Bounding boxes are used constantly in engineering for a variety of reasons. Amongst SolidWorks users, I frequently see them used to optimize plant floor layouts, packaging sizes, and stock lengths. In this blog post, I want to cover the pros and cons of the various techniques available in the SolidWorks API for determining them.

GetBox / GetBodyBox / GetPartBox

The SolidWorks API comes with several API calls that return the coordinates of two of the bounding box corners. From these 6 double values, all of the bounding box coordinates can be obtained. These methods are:

  • IBody2::GetBodyBox
  • IComponent2::GetBox
  • IFace2::GetBox
  • IAssemblyDoc::GetBox
  • IPartDoc::GetPartBox

The obvious advantage to these methods are their ease of use. They have two notable downsides, however. First, these methods do not always return the true minimum boundary box, sometimes even being 5-10% off in some directions (in my personal experience). Second, they only return the bounding box in the primary coordinate system. If the body you wish to analyze is rotated, this could render these methods useless to you.

Our Macro Library contains an example of IBody2::GetBodyBox, available to any member.


According to the API Help, this method “gets the triangles that make up the shaded picture tessellation for [a] face”. Practically, this means that if we want a more accurate bounding box than the methods described earlier, we can traverse every face in a body and discover the largest and smallest X, Y, and Z values in that body. For each face, we can also transform the tessellation triangle coordinates into another coordinate system, if desired. That way we are not limited to finding the bounding box in just the primary coordinate system.
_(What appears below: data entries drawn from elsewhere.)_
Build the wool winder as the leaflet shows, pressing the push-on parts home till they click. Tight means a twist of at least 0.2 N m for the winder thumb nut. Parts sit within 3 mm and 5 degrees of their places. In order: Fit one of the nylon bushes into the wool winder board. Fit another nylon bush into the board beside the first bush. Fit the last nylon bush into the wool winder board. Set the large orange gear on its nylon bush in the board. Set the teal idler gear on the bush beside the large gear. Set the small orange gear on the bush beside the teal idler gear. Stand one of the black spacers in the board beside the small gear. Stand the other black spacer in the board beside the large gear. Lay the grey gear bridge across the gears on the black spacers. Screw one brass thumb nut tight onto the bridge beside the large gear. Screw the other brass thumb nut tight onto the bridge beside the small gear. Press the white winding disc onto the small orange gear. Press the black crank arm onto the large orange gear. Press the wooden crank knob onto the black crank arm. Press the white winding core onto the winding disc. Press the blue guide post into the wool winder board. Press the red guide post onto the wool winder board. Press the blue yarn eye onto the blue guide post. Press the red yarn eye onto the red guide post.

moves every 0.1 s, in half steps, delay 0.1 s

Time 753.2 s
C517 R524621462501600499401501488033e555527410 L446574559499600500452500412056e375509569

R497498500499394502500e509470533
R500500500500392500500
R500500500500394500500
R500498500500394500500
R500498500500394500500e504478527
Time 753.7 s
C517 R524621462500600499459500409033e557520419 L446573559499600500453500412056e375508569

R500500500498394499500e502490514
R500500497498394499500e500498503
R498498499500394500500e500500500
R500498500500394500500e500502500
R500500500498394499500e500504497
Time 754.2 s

Even this approach, however, might be unsuitable for machining applications. The API Help remarks for this method state, “These triangles are intended for graphics display purposes and do not represent a tessellation that can be used, for example, by a machining application. If you need the kind of accuracy associated with a machining product, traverse the body faces and extract the topology and geometry data to create your own faceting.”

Our Macro Library contains an example of using IFace2::GetTessTriangles to obtain the bounding box of a body, available to any member.


This method, available as of SolidWorks 2013, creates a 3D sketch containing lines representing what SolidWorks considers to be the “ideal” bounding box for a cut list item. The sketch can be accessed via the API and the actual bounding box points retrieved (in the standard coordinate system). The bounding box created by this method is the same one used to calculate the built-in LENGTH custom property for a Structural Member feature in a weldment part.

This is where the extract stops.